Yangyang Li, Yuhua Xu, Wen Li et al.

This paper addresses the challenge of anti-jamming in moving reactive jamming scenarios. The moving reactive jammer initiates high-power tracking jamming upon detecting any transmission activity, and when unable to detect a signal, resorts to indiscriminate jamming. This presents dual imperatives: maintaining hiding to avoid the jammer's detection and simultaneously evading indiscriminate jamming. Spread spectrum techniques effectively reduce transmitting power to elude detection but fall short in countering indiscriminate jamming.
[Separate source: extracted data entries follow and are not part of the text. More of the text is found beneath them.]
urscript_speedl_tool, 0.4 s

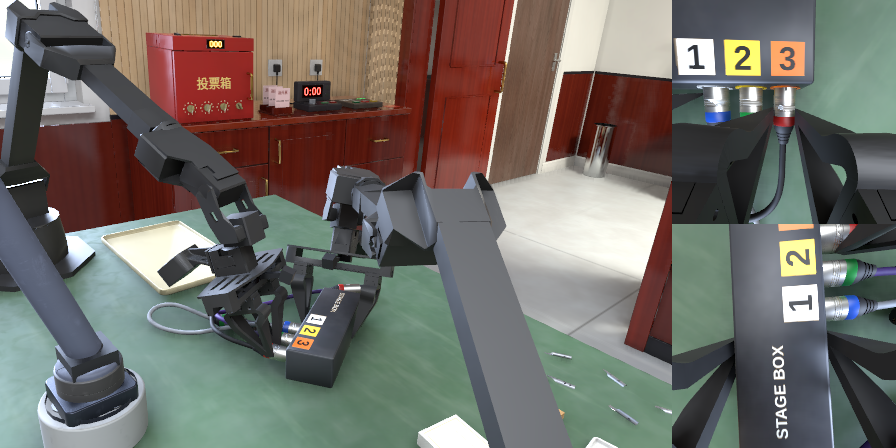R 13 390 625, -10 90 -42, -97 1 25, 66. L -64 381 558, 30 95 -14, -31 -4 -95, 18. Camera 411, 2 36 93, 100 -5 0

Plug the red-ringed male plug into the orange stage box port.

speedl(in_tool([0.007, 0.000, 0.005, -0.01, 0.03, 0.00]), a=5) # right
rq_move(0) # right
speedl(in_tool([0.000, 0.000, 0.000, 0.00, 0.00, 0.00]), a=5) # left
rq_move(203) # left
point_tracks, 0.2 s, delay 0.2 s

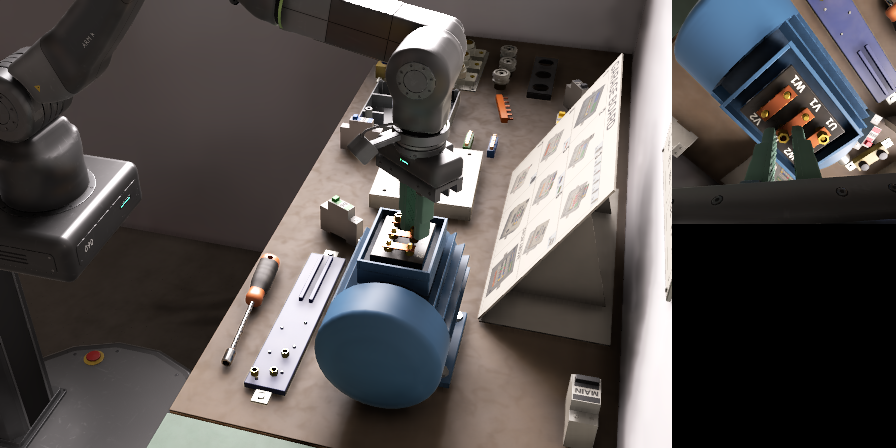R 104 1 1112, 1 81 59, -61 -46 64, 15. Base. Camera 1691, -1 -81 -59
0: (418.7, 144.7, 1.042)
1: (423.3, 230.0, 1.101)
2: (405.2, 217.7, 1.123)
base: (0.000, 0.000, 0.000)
Conversely, changing communication frequencies can help evade indiscriminate jamming but makes the transmission vulnerable to tracking jamming without spread spectrum techniques to remain hidden. Current methodologies struggle with the complexity of simultaneously optimizing these two requirements due to the expansive joint action spaces and the dynamics of moving reactive jammers. To address these challenges, we propose a parallelized deep reinforcement learning (DRL) strategy. The approach includes a parallelized network architecture designed to decompose the action space. A parallel exploration-exploitation selection mechanism replaces the $\varepsilon $-greedy mechanism, accelerating convergence. Simulations demonstrate a nearly 90\% increase in normalized throughput.